AP Photo/South Bend Tribune, Jim Rider
Operation Rescue founder Randall Terry, left, is stopped on his way to the University of Notre Dame administration building in South Bend, Ind., by a Notre Dame police officer, on April 30, 2009.
May 17, 2009 | Randall Terry, the aging warrior of Operation Rescue, is now leading the charge against the University of Notre Dame for inviting President Obama to deliver its commencement address on Sunday, and for awarding him an honorary doctorate. Terry has been damaging the antiabortion cause for the last 25 years, and his Obama protest will likewise fall flat.
The Operation Rescue zealot turned off a lot of working-class people who were nervous about whether abortion might have become "too easy" years back, by unleashing a few thousand die-hards who began chaining themselves to clinic doors and barging into operating rooms in the '70s to "save the babies." The idea that anything goes in fighting abortion died along with five abortion providers and one clinic escort shot to death between 1993 and 1998. Unapologetic, Terry recently converted to Catholicism, and was arrested at Notre Dame walking around with a stroller occupied by a baby doll covered in blood.
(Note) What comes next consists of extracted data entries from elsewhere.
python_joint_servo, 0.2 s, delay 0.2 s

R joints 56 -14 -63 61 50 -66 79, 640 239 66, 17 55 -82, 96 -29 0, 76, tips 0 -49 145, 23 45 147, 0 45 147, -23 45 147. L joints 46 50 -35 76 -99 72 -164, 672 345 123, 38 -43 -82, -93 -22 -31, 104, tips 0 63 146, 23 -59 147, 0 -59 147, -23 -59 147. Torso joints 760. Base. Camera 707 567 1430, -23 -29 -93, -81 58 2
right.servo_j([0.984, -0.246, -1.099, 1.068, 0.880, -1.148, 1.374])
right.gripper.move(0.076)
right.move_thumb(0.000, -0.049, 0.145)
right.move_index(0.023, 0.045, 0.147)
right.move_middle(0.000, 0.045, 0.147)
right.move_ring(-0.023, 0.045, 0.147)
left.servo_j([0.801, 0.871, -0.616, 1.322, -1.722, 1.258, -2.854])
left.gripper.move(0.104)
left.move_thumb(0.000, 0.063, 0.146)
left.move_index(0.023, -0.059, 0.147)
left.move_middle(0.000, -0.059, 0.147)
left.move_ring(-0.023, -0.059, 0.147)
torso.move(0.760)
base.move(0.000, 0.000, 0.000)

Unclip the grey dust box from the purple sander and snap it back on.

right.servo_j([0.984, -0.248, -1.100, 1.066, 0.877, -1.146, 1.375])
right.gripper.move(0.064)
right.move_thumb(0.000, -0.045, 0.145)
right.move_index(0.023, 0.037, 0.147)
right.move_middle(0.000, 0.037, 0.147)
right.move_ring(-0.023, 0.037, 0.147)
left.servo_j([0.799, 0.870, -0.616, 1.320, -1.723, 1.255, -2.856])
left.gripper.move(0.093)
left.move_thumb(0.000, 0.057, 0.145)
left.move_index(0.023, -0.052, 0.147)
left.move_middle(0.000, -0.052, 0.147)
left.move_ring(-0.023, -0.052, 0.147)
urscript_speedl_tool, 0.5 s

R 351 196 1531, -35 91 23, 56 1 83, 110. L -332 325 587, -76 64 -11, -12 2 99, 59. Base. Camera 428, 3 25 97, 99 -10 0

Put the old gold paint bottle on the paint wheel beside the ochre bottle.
Now Terry, Alan Keyes and other Catholic extremists will besiege Notre Dame on Sunday, trying to get some press for their goal of making abortion illegal -- a position that has been abandoned by just about everyone in the antiabortion movement, and rejected by a majority of Catholics. Obama tossed the final shovelful of sand into their grave when he combined the "visionary" proposition that women are best suited to make the decision about what to do when they get pregnant, with the pragmatic goal of making the abortion decision less necessary. That's change many progressive, pro-life Catholics can believe in.
The Catholic bishops have taken an equally hard line on abortion, although one is not likely to see any of them wheeling baby buggies with Terry. Seventy-four of the nation's 300 bishops have publicly criticized Notre Dame for its invitation to Obama and it appears there will be no red or violet zuchetti interspersed with academic mortarboards and tams on the dais. What a shame that U.S. church officials are so single-minded on abortion that they cannot honor our president. It was Notre Dame's former president Ted Hesburgh who decried the bishops' unyielding opposition to abortion, by noting that they were willing to see candidates for public office who agreed with the church's social agenda 95 percent of the time lose to those who only agreed with us on abortion.